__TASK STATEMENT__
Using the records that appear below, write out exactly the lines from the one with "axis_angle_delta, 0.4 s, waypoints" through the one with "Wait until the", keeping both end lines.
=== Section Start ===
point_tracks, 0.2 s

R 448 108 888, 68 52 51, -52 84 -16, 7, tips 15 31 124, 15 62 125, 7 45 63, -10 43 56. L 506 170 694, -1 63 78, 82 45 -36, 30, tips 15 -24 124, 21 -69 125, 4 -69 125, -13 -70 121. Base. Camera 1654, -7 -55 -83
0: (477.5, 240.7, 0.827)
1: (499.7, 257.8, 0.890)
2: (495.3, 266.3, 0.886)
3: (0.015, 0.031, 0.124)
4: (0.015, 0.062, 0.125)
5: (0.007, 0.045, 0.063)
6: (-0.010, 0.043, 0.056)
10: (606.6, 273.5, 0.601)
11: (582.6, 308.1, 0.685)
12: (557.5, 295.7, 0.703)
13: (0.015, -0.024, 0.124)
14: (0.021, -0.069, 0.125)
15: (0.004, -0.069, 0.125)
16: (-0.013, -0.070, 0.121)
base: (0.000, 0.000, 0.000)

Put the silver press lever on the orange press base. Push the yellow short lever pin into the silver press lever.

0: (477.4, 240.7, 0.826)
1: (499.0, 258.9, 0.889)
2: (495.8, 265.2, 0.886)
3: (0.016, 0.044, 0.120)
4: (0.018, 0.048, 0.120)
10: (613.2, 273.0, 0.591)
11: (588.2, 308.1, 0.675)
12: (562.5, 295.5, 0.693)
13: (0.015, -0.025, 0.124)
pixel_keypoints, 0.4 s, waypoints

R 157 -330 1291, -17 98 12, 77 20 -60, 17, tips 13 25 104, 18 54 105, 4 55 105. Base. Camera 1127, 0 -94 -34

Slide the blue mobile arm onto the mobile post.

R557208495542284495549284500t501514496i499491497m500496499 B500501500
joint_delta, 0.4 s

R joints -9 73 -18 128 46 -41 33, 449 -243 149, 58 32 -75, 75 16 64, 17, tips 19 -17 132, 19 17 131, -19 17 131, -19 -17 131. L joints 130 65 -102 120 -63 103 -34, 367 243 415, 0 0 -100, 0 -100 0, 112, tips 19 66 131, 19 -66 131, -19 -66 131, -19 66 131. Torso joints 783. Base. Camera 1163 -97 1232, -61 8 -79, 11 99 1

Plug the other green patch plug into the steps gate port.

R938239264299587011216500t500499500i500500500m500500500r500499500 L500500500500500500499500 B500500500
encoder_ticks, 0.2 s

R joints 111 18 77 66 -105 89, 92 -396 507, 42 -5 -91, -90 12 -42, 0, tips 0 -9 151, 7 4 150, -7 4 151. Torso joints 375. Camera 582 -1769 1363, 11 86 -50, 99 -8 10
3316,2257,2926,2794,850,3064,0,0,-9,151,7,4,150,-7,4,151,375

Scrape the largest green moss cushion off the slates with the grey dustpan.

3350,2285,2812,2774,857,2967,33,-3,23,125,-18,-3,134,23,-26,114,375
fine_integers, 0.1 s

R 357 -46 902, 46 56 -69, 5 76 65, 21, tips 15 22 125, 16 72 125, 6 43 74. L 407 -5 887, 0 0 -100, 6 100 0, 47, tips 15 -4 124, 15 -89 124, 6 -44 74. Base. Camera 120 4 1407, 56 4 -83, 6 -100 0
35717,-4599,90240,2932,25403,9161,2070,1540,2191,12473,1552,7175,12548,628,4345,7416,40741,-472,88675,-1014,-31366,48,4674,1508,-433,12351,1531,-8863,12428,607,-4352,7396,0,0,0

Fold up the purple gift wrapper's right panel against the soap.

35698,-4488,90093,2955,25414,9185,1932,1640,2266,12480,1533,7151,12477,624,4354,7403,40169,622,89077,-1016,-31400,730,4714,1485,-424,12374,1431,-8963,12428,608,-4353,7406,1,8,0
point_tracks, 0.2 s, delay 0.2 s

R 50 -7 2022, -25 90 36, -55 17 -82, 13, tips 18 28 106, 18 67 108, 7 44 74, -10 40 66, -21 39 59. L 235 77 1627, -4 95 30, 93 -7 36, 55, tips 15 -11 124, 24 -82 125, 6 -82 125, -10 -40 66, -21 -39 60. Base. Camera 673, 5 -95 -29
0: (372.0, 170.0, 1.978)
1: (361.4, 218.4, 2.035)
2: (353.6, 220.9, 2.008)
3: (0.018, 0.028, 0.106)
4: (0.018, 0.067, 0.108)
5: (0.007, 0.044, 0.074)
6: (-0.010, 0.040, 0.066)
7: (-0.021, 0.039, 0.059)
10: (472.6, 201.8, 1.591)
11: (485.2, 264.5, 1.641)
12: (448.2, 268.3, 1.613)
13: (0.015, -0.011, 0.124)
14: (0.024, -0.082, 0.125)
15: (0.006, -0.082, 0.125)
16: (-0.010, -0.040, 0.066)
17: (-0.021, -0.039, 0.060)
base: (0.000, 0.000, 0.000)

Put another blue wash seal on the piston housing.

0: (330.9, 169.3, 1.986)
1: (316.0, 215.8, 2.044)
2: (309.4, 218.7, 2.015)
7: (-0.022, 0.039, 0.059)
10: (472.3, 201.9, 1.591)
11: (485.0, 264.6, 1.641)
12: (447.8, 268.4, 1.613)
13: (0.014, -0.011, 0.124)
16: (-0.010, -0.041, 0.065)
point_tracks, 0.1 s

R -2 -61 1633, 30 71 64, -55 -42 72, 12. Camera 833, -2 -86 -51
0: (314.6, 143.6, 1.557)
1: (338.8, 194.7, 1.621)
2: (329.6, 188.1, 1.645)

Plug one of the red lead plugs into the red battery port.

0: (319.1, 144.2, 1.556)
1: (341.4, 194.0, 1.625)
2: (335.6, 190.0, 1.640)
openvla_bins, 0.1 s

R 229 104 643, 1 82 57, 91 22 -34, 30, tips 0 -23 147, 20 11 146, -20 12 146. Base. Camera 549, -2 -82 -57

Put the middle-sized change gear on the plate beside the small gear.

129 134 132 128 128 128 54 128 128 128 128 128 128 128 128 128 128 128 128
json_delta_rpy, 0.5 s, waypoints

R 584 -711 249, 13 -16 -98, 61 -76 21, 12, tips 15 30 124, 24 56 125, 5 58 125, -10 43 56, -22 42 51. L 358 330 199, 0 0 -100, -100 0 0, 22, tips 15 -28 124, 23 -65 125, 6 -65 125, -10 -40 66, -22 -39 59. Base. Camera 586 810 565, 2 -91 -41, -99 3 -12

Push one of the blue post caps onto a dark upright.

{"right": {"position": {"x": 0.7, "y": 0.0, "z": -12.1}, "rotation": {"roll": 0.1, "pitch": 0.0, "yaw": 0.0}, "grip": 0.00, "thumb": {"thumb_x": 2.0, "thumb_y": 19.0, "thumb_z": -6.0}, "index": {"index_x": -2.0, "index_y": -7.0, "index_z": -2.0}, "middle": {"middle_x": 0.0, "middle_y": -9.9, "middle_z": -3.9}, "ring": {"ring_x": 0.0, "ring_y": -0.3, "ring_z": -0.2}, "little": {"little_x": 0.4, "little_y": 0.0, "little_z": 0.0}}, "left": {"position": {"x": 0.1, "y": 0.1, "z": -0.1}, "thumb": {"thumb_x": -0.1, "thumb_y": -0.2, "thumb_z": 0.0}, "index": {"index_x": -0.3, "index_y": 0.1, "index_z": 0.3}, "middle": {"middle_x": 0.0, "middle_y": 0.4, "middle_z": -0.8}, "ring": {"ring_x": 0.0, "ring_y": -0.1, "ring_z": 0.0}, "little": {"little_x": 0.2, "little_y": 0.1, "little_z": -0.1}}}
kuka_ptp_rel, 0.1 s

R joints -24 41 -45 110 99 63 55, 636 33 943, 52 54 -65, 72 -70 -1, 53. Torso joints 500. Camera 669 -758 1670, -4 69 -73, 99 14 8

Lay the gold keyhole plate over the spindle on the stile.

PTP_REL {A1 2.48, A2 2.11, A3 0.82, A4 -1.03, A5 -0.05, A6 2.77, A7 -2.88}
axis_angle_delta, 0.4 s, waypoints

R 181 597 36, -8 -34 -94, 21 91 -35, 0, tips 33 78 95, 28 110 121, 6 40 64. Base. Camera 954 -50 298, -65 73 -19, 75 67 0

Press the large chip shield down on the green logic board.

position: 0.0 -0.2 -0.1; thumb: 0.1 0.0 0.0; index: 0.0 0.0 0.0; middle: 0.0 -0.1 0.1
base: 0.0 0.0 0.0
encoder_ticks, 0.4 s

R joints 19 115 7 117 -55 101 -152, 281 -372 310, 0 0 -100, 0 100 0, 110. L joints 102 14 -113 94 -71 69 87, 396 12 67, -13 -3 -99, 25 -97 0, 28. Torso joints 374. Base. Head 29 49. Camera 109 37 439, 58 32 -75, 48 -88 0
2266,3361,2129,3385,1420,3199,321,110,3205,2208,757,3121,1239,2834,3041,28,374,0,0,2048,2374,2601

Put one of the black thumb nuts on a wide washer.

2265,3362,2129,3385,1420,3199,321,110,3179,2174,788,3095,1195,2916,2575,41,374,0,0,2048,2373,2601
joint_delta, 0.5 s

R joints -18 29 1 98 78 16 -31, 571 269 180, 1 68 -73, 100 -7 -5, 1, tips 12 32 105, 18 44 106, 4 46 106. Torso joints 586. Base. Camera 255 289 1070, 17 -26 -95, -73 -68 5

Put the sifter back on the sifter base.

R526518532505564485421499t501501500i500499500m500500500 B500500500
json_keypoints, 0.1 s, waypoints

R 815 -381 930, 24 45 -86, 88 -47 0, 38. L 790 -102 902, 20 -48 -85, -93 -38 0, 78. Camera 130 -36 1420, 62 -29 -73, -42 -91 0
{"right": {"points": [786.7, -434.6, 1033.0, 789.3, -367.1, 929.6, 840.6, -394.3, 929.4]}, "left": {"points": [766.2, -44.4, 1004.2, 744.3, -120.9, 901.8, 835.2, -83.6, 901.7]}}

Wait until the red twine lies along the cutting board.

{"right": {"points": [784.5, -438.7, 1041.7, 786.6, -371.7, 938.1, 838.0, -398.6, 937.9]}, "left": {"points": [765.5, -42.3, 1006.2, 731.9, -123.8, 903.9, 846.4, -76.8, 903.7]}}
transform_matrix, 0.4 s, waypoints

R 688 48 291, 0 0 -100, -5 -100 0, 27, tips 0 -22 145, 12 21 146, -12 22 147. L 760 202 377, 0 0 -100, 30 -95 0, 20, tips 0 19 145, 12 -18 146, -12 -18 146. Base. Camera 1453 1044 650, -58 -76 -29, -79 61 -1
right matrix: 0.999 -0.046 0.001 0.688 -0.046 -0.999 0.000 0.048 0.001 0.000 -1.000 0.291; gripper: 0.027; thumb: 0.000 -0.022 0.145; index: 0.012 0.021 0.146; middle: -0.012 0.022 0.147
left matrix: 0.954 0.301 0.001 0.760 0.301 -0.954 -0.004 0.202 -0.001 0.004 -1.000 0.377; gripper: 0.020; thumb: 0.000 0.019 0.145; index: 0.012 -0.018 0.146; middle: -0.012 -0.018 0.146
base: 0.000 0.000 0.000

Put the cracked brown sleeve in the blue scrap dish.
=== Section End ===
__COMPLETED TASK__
axis_angle_delta, 0.4 s, waypoints

R 181 597 36, -8 -34 -94, 21 91 -35, 0, tips 33 78 95, 28 110 121, 6 40 64. Base. Camera 954 -50 298, -65 73 -19, 75 67 0

Press the large chip shield down on the green logic board.

position: 0.0 -0.2 -0.1; thumb: 0.1 0.0 0.0; index: 0.0 0.0 0.0; middle: 0.0 -0.1 0.1
base: 0.0 0.0 0.0
encoder_ticks, 0.4 s

R joints 19 115 7 117 -55 101 -152, 281 -372 310, 0 0 -100, 0 100 0, 110. L joints 102 14 -113 94 -71 69 87, 396 12 67, -13 -3 -99, 25 -97 0, 28. Torso joints 374. Base. Head 29 49. Camera 109 37 439, 58 32 -75, 48 -88 0
2266,3361,2129,3385,1420,3199,321,110,3205,2208,757,3121,1239,2834,3041,28,374,0,0,2048,2374,2601

Put one of the black thumb nuts on a wide washer.

2265,3362,2129,3385,1420,3199,321,110,3179,2174,788,3095,1195,2916,2575,41,374,0,0,2048,2373,2601
joint_delta, 0.5 s

R joints -18 29 1 98 78 16 -31, 571 269 180, 1 68 -73, 100 -7 -5, 1, tips 12 32 105, 18 44 106, 4 46 106. Torso joints 586. Base. Camera 255 289 1070, 17 -26 -95, -73 -68 5

Put the sifter back on the sifter base.

R526518532505564485421499t501501500i500499500m500500500 B500500500
json_keypoints, 0.1 s, waypoints

R 815 -381 930, 24 45 -86, 88 -47 0, 38. L 790 -102 902, 20 -48 -85, -93 -38 0, 78. Camera 130 -36 1420, 62 -29 -73, -42 -91 0
{"right": {"points": [786.7, -434.6, 1033.0, 789.3, -367.1, 929.6, 840.6, -394.3, 929.4]}, "left": {"points": [766.2, -44.4, 1004.2, 744.3, -120.9, 901.8, 835.2, -83.6, 901.7]}}

Wait until the red twine lies along the cutting board.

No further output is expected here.